Miguel Ángel hundió la cabeza en sus manos. Alivio, júbilo y tristeza se mezclaban en su corazón, haciéndolo latir violentamente. Sus manos temblaban sin control.
—Veamos, ¿qué es la escultura? —prosiguió Bertoldo, con tono didáctico—. Es el arte que, al eliminar todo lo que es superfluo del material que se maneja, lo reduce a la forma diseñada en la mente del artista…
—Con el martillo y el cincel —exclamó Miguel Ángel, recuperada ya su calma.
—O mediante sucesivas adiciones —persistió Bertoldo—, como cuando se modela en barro o cera, que es el método de agregar.
—¡Para mí no! —dijo Miguel Ángel con energía—. Yo quiero trabajar directamente en el mármol, como lo hacían los griegos, esculpiendo sin modelo de barro o cera.
Bertoldo sonrió un poco sarcásticamente:
—Esa es una noble ambición, pero primero tienes que aprender a modelar en arcilla y cera.

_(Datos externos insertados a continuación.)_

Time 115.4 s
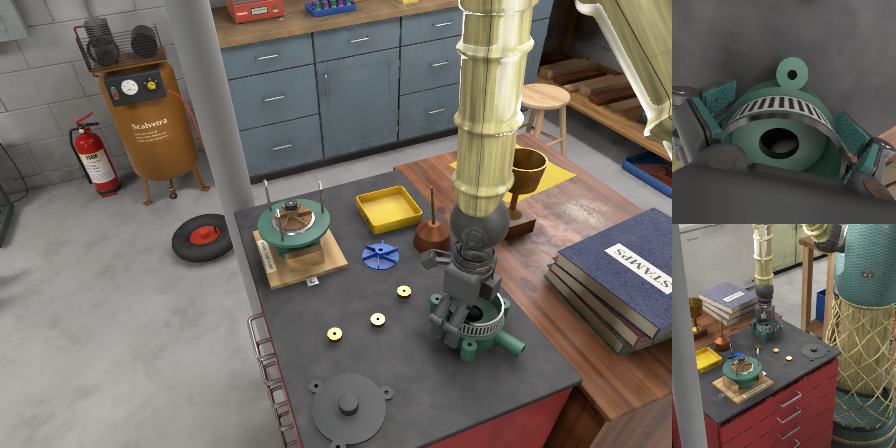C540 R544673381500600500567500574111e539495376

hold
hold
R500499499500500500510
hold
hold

Hasta que no hayas dominado perfectamente el método de agregar, no podrás atreverte a acometer el método de eliminar. Tus modelos de cera deberán tener aproximadamente unos treinta centímetros de altura. Ya he ordenado a Granacci que compre una cantidad de cera para ti. Para ablandarla, empleamos un poco de esta grasa animal. Si por el contrario necesitas más consistencia en la cera, le agregas un poco de trementina. ¿Va bene?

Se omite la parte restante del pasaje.